The Government should invest billions of pounds on repairing the “damage” done by Brexit once the negotiations move to the next phase, a former government minister has said.


In an interview with The House magazine, Lord Bates said the cash should be spent healing divisions which have developed between the UK and other countries, as well as within British communities, since the 2016 referendum.

The Tory peer, who quit his job as a minister in the Department for International Development last month over his frustrations at the Brexit process, said the Government should carry out work on the same scale as Whitehall’s no deal preparations.

“My feeling at the moment is that what we need to do is to somehow settle this as soon as possible and move on, and then do a huge effort to try and repair some of the damage that has been done as a result,” he told The House.

“By that, I mean something on the scale of what we were doing to plan for no deal – budgets of £3bn, all departments involved, everybody thinking, reaching out to industry – everything.
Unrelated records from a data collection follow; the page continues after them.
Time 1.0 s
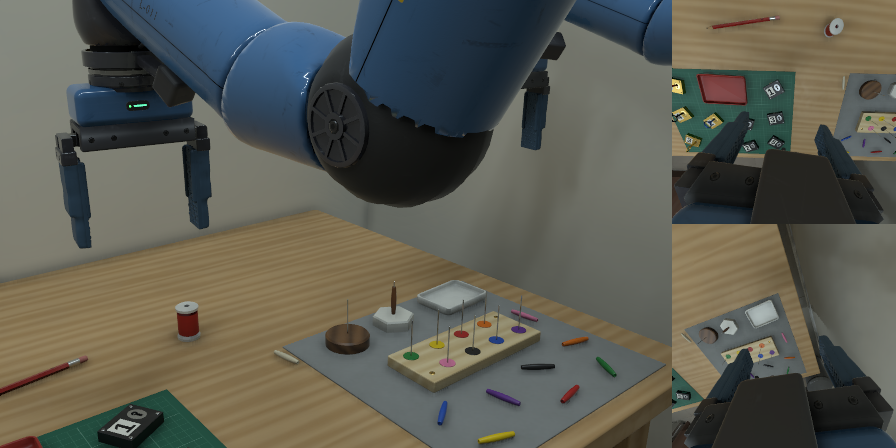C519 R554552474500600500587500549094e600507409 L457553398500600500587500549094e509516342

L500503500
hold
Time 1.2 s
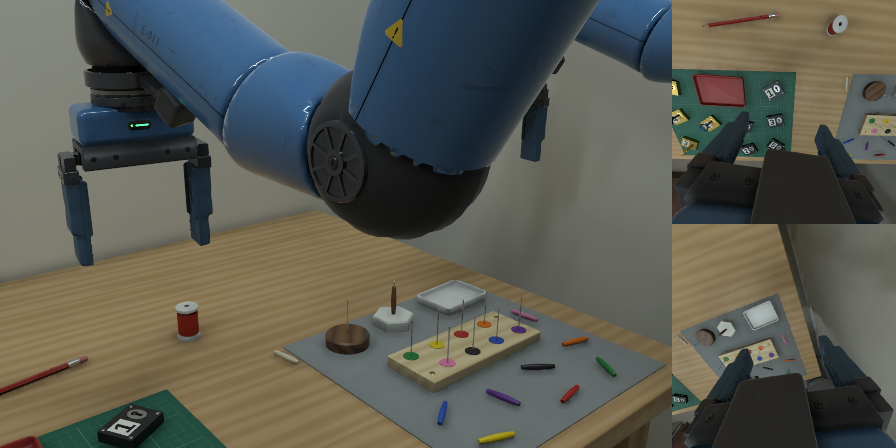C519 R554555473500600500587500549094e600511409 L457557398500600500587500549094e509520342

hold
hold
Mobilise.

“We need something on that scale to heal the damage on the community level within the UK, but more importantly with our friends in the Republic of Ireland, Holland, France, Germany – there’s a lot of damage being done there, and we need to do that.”

Writing for PoliticsHome, Lord Bates revealed he quit as a minister last month over the “aggressiveness, intolerance and incivility” that has featured heavily in the debate to leave the European Union.
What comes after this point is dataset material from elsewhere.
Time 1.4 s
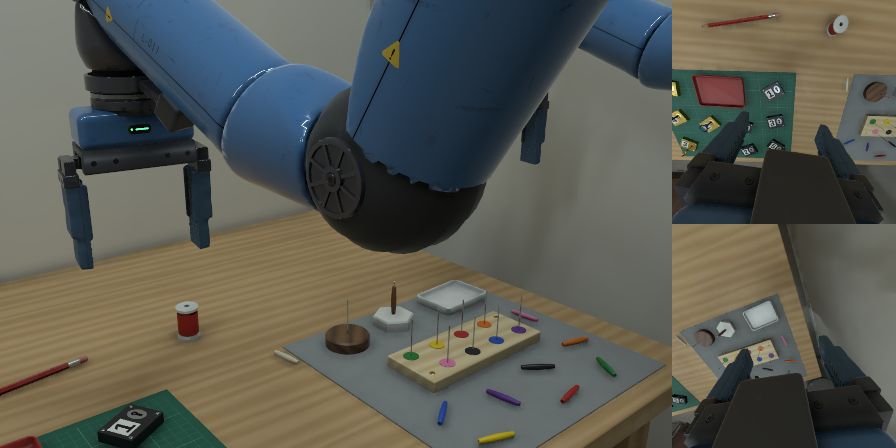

Speaking to The House, the Tory peer and former MP said he finds conflict “difficult to deal with”. Lord Bates, who is also a member of the Lords Treasury team, said he had grown weary of having “lines to take” as a frontbencher in which he would refer to honouring the decision of 17.4 million people.

“You can’t just say we must deliver something for one part any more than a government might campaign to be elected for their party but really it should govern for the whole of the country,” he said.

“We need to seek solutions which are on common ground. We need to find some common ground going forward.”